Buzz-wise, a big mistake.
The one advertiser that dared to tease, having some fun with
the indecency muck, pretty much succeeded in monopolizing the
Monday-after buzz that's so much a part of how Super Bowl ads are
measured.
GoDaddy hogged most of it.
Amid a very tame lot of Super Bowl commercials, a
GoDaddy spot that aired in the early part of the game easily stood
out for its wit and daring. GoDaddy was further helped by Fox, which
in a rare moral lather actually yanked a second GoDaddy ad that was
slated to run later in the game. That won GoDaddy even more
Monday-after buzz.
The spot that did make it on the air was pretty
simple. It featured a buxom woman in a skimpy tank top testifying
before a congressional committee investigating the indecency furor.
As she was testifying, the woman’s camisole strap snapped, and she
nearly flashed the Super Bowl audience a la Janet Jackson.
Fox, which had already nixed a Budweiser spot dealing
with last year’s halftime fiasco, evidently thought better of
running the second, similar spot later in the game. But by that time
viewers were already abuzz about the ad on the internet, and it
became to the hot talk in various postgame ad surveys.
Cincinnati-based marketing firm Intelliseek found a big
reaction among the 40 blogs, or web logs, that it monitored during
the game. Though not everyone liked the ad, most mentioned it.
According to digital video recording data from TiVo,
GoDaddy had the No. 3 most-played-back ad of the game. It trailed
Emerald Nuts’ unicorn spot and Anheuser-Busch’s designated
driver spot.
GoDaddy dominated postgame ad stories in The New York
Times, New York Post and Chicago Sun-Times yesterday and today.
After GoDaddy, there were a lot of companies splitting
the leftover buzz.
According to USA Today, Budweiser’s sky diving ad was
the most popular.
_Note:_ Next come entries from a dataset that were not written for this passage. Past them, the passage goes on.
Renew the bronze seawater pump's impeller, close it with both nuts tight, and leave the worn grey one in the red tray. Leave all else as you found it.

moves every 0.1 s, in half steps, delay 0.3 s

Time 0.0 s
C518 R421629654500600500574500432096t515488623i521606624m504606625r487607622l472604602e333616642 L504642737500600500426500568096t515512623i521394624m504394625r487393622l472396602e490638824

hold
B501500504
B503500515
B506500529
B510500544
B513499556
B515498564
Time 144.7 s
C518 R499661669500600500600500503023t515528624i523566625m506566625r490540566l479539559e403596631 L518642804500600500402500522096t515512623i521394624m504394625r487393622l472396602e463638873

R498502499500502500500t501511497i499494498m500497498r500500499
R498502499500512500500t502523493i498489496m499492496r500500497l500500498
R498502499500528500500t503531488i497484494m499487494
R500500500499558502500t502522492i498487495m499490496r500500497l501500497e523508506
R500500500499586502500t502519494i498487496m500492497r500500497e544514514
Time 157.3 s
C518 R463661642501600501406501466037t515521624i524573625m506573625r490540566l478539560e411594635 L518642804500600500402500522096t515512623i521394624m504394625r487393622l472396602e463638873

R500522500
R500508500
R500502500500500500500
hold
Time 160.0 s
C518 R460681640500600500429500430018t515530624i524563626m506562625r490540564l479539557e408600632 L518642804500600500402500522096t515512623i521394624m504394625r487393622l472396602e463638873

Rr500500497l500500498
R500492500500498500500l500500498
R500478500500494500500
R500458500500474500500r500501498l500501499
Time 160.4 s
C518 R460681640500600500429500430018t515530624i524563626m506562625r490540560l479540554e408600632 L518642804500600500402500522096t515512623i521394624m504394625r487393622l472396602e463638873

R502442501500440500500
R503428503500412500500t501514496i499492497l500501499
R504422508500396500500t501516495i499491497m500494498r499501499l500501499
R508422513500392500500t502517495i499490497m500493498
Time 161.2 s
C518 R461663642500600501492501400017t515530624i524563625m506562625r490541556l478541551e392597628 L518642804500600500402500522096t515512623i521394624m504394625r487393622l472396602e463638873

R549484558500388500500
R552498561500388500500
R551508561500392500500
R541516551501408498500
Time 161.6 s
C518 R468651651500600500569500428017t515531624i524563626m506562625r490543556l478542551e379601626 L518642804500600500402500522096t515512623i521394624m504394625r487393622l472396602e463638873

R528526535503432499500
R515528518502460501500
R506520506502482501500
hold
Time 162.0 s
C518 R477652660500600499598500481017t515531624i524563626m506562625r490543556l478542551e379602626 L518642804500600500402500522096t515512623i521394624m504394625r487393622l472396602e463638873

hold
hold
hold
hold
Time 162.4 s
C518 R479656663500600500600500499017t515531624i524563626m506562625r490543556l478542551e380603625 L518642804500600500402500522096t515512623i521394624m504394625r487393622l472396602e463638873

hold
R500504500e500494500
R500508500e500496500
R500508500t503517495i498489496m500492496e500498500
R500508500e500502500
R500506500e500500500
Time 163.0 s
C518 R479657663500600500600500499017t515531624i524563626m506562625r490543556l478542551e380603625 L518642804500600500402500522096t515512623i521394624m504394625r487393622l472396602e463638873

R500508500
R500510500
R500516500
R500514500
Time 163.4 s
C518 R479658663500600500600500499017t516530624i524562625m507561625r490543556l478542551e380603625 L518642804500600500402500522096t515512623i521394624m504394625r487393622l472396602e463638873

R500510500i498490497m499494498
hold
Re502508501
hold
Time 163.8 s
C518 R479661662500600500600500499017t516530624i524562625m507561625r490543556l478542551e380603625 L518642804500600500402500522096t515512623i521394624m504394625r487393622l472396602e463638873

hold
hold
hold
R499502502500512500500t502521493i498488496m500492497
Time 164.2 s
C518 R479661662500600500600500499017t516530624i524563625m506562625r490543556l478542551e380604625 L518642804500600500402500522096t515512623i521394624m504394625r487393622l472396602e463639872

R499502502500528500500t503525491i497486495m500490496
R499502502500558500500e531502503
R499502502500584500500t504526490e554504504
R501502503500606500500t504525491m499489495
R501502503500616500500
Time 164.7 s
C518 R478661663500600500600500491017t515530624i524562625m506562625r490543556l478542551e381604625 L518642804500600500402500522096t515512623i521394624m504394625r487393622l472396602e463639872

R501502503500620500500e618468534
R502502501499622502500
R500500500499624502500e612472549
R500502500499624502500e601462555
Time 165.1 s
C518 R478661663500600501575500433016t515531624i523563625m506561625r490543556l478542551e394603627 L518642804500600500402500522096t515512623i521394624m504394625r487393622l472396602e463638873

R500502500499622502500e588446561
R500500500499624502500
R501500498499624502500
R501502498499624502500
Intelliseek measured Bud’s soldier appreciation ad
the best, according to blog writers.
America Online voters also tabbed the soldier ad the best,
as did Adbowl.com. Taking second place in both polls were AmeriQuest’s
two spots, which urged viewers to wait to pass judgment until you
know the whole story. One featured a man on a cell phone who was
mistaken for a robber and the other showed a white cat knocking over
a pan of spaghetti sauce. The man cooking dinner picks up the
sauce-covered cat in one hand while holding a knife he was using to
chop vegetables in the other, which is how his horrified wife finds
him as she walks in the door.
Northwestern University’s Kellogg School of
Management also rated the ads, tabbing spots by Emerald Nuts,
MasterCard, Pepsi, Tabasco and Toyota Prius as the best at breaking
through the clutter and being persuasive.
Another ad generating lots of buzz was Diet Pepsi’s
eye-catcher spot. It featured an attractive man drinking a Diet
Pepsi, drawing gawking stares from lady passersby such as Cindy
Crawford and, somewhat daringly, “Queer Eye for the Straight Guy”
star Carson Kressley in an openly gay ogle.
It was No. 4 on TiVo’s list and also made Intelliseek’s
list.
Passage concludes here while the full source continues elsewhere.